How can I prime for success?
A first things first approach may well be your best chance at success. I know it worked for me. I researched and planned everything out step by step at the Keto intervention phase. Then I monitored my progress and revised my plan as needed through subsequent interventions. I now know this is how machines learn. It’s called Bayesian Inference, or updating the probability of a hypothesis as additional information becomes available. After I reduced my weight on the Ketogenic diet, I applied that knowledge and refined my next interventions. If the Keto diet didn’t kill me, and in fact, made me feel better, what could I do next? I then tried exercise and Intermittent fasting, all on the same principle of refining my goals as new information became available. Tracking my data was critically important to my success and I highly recommend it for troubleshooting purposes.
Maybe in your situation, your doctor is suggesting that you change up your diet or activity levels because of some worrying test results. Maybe you already have a chronic condition and want to reduce it’s impact on your quality of life. If there is a family history of a disease, you might want to act proactively to avoid it. Maybe you’re just trying to lose some weight and not develop diabetes or heart disease? How can you know what your best health strategy is? You need to do your research and get educated about your condition. Your motivation will be your own and your solution will be your own too. There are no cookie cutter solutions but with applying a first things first approach, you’re good to go.
What’s the best approach for Me?
The best approach starts from identifying your goals. What do want from the program? Do you have a medical condition you want to improve? Maybe it’s weight loss or the mental health improvement that a Keto diet can bring. What are your individual values that provide the context for the program?
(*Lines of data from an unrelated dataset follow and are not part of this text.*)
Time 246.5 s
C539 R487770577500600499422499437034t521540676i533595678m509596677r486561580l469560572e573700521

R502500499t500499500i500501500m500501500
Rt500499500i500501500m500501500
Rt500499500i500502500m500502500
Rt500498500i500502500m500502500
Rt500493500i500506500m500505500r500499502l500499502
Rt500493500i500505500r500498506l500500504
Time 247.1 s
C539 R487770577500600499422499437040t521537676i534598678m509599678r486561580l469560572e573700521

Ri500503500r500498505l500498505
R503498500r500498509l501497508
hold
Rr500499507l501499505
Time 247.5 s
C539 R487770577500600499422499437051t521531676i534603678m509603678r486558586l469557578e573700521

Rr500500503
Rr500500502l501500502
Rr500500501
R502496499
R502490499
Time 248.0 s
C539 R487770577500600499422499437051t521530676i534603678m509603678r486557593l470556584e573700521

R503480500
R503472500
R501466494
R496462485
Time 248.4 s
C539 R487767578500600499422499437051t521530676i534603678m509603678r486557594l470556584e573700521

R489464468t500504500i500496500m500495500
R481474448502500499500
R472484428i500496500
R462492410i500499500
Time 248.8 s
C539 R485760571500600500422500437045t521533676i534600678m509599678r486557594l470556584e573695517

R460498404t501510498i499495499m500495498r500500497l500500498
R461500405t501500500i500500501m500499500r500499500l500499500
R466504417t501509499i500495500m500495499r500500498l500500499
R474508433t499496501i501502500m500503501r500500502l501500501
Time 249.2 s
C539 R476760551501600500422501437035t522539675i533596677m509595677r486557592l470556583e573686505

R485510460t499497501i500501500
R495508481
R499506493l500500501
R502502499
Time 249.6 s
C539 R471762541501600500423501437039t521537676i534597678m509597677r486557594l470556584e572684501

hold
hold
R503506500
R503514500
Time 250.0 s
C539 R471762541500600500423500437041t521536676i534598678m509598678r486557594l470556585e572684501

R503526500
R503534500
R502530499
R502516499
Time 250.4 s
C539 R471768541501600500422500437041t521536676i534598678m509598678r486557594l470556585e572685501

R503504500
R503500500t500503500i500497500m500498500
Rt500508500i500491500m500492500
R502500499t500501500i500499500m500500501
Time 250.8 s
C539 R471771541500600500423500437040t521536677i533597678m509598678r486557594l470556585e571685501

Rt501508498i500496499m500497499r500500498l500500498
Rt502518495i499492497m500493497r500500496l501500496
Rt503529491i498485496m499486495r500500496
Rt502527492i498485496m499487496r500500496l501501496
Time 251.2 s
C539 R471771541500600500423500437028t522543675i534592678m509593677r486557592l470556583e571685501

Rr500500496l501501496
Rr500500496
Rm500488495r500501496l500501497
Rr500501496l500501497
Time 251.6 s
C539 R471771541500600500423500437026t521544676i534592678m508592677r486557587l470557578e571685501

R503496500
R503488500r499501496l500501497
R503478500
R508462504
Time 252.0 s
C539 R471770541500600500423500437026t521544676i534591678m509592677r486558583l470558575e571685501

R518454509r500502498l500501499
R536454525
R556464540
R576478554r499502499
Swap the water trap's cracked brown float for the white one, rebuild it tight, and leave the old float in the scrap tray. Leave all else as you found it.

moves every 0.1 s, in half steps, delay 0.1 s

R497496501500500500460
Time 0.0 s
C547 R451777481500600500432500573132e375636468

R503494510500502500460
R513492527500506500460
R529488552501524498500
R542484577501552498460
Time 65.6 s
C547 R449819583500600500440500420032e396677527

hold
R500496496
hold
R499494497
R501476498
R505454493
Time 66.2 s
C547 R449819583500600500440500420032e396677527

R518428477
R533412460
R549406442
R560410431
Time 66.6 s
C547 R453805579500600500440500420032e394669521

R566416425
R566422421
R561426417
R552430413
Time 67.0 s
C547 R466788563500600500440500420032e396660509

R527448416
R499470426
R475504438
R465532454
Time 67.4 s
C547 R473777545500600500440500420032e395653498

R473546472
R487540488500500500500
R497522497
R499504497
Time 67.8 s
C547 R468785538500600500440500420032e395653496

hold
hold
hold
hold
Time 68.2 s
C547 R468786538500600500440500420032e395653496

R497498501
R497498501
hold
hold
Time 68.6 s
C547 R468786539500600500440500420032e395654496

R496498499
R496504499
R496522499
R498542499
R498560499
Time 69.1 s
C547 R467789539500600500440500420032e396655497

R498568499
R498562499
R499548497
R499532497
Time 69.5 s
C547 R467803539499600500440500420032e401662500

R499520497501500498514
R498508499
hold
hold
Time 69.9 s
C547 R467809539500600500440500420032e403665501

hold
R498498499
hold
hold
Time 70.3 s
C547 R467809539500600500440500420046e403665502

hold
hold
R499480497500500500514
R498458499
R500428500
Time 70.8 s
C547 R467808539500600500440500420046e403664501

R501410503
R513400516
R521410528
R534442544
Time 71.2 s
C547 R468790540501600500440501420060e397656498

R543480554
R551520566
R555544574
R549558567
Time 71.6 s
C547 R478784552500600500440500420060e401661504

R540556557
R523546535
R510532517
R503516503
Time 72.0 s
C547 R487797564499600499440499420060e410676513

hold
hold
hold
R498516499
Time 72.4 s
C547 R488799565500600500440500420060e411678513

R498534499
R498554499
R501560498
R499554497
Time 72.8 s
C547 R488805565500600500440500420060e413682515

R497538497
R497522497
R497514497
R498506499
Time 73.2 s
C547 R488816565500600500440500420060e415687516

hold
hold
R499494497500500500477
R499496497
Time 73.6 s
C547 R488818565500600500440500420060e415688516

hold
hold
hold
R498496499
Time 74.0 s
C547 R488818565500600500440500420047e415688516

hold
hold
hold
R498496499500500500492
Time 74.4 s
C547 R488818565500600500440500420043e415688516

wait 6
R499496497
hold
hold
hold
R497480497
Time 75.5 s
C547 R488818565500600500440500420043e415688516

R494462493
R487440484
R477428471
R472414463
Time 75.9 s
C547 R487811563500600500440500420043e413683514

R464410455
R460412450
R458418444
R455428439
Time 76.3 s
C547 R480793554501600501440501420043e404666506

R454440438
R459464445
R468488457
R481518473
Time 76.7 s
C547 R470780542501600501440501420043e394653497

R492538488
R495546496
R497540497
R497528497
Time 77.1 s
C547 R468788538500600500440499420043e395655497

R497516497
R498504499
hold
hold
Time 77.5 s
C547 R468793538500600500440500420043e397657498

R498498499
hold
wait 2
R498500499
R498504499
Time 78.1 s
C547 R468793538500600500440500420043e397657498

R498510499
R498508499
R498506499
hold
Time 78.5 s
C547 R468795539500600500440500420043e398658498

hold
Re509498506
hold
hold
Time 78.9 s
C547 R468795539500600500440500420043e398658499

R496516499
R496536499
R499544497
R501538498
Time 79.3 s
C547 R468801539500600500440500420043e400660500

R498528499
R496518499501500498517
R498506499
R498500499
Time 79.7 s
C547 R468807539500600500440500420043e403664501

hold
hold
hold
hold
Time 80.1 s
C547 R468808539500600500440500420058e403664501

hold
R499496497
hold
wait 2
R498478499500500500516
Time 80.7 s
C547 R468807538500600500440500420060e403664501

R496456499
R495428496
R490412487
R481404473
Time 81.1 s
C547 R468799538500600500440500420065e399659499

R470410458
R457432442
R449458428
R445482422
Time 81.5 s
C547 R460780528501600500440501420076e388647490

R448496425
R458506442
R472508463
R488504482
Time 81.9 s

If your food choices are based in religion, you can continue to eat within that framework while still adopting a low carb lifestyle. Some people eat only meat or vegetables and do very well with these lifestyle interventions. Some follow a time restricted feeding protocol or intermittent fasting and can also be very successful. The point is, the program is endlessly modifiable for whatever purpose you identify. The only rule is limit your carbohydrates. Some limit to less than 20 net carbs a day and some can benefit at less than 50 net carbs a day. It’s up to you. Any step in this direction will bring positive health results in my experience.
I chose to start my program with the ketogenic diet. My goal was to lose weight and to reverse my pre-diabetes diagnosis. I thought I might be able to reduce the size of the lipomas on my back and shoulders as well so took my time here. I wanted to make sure I was completely fat adapted and health stable before moving ahead. My diet and bloodwork was monitored by the AMDC clinic I attended and I had several MRI’s done to assess the impact on my lipomas. At the end of three months, things were looking really good for me. I lost over 50 pounds, reversed my diagnosis of pre-diabetes, my bloodwork was stellar and my lipomas were slowly shrinking. I felt confident enough to move into the next phase of my health recovery.
The tools you’ll need
The only rule of thumb is that you should always check with your medical team. You do not need their consent to change your lifestyle or diet, but for your own safety, it’s good to keep them informed. They are your back-up team if something goes wrong. If you are on ANY MEDICATION, you absolutely, without fail should inform your medical team about your decision as you may need to adjust dosage levels quickly. Documenting your progress is really, really important. You can take before and after pictures, log your weight, journal any unusual things, and take this information to your physician to share. They can help you troubleshoot your program but only if they know what you are doing.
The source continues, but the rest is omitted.